Camas Blouse by Thread Theory

I absolutely love Thread Theory patterns.  Is it their Pacific Northwest style with rugged fabrics and layers, a mens wear built for endurance and stability? Or is it the classic, almost timeless, garments with modern slim fit style that makes me adore them? I feel like their patterns are wardrobe staples, easy to manipulate with design details and well constructed, with thorough instructions. Their sizing is really great too, and I love how they include finished garment measurements. This is so helpful when making clothes. I love all their menswear! We need more and better menswear fashions for the home tailor/sewist available. Indie fashion designers can be flexible in ways I think the Big4 can’t be, or choose not to be. So I was a bit surprised when they came out with a female* pattern, the Camas Blouse.

Bird and Bicycle Camas Blouse Thread Theory

The Camas Blouse is a blend of woven and knit fabrics, with a loose fit that can be elegant or casual. It’s not a style I would have thought would work for my body type (short, round) and yet maybe it does. The structure of the yoke and placket provide a more formal look, and fabric choice is what takes this garment from a casual walk around the park to an evening out on the town. For my first Camas (and yes, #spoileralert, I will be making more of them!) I used an acrylic blend knit for the body and a ponte for the yokes. The ponte is very thick and has less stretch than most, and the acrylic green and gold roses goes well with the goldenrod ponte. I was nervous it would look like a “granny sweater” especially after seeing all the other beautiful Camas blouses popping up here and here. Maybe it does look a bit old fashioned, but it is wonderfully comfortable and easy to wear.

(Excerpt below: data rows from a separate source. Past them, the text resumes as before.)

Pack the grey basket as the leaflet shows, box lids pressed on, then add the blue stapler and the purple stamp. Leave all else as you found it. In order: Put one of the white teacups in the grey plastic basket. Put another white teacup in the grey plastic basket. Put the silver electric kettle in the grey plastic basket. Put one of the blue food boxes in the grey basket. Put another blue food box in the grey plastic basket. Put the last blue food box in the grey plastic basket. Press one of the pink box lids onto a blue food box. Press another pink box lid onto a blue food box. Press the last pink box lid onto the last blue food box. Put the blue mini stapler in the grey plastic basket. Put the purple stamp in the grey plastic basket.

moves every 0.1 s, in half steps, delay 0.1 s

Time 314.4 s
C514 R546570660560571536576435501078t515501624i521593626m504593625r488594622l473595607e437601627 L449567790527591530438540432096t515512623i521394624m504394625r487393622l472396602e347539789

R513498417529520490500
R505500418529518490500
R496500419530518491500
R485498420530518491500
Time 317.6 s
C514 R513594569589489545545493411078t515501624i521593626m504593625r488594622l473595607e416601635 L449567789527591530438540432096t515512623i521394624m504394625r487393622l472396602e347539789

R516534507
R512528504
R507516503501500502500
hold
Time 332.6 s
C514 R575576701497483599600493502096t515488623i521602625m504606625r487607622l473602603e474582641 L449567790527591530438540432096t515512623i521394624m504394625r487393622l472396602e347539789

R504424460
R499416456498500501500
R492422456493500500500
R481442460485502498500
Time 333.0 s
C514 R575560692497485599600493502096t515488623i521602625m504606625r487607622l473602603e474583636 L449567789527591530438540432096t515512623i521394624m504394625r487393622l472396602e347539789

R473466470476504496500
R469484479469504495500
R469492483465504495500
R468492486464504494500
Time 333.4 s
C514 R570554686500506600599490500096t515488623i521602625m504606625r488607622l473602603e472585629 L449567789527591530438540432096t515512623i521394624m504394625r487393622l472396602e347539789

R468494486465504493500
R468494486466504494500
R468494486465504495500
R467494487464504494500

Bird and Bicycle Camas Blouse Thread Theory

The Camas came together very fast, including my adjustments. I did a petite shoulder adjustment and blended from a 16 to an 18. I made the largest size, and it is very loose. The instructions give you an option of making functional buttons or a fake closure for a pull over blouse. Yes, absolutely, I stitched the sides together. I don’t think I wake up early enough to button up shirts. I kid you not. I need my clothes ultra easy to wear. I choose to not top stitch the placket closed as the instructions suggest, but instead stitched the inner placket to the seam allowance of the opposing side, and let the buttons hold the front piece closed. Yes! No gaps!

Bird and Bicycle Camas Blouse Thread Theory

I am still a bit unsure about the garment fitting well for my body type, but it seems ok. I typically wear things that accentuate my waist, fit and flare as they say. For my next Camas I plan to decrease the overall width, but increase the yokes in the shoulders. I also need to make more accurate gathers at the front and center back, to allow for all the right drape in the right places**. This blouse could come off as shapeless if not made with the right fabrics. I shopped my stash for this first make and will again for the second. I have a delicate rib knit in cream which would look and feel lovely for a more glamorous look.

Did I mention how comfortable this shirt is? The neckline is flirtatiously low without revealing anything, even running around with a toddler my body is well covered. The drape is lovely and comfy, and I can’t wait to make a few more!

Bird and Bicycle Camas Blouse Thread Theory

Check out the Camas Blouse by Thread Theory  if you haven’t, I think it’s a great top!


* Patterns really are male/female aren’t they? Or when they aren’t specific, it is specifically noted that they are “gender neutral.” I will have to ruminate on this more, as the sewing industry seems like it could help out with gender identity a bit more.

** I seriously, seriously love this song, this version. LOVE.


4 thoughts on “Camas Blouse by Thread Theory

  1. This looks fantastic! I really like the shape on you! Practical, girly, comfy and flattering. I often wonder about male/female patterns too, because I think a lot of patterns can work for both sexes. Didn’t Morgan make herself Jedediah pants, and didn’t they look great? I have been thinking that Grainline’s Archer pattern could work for men too, among others – something to think about anyway.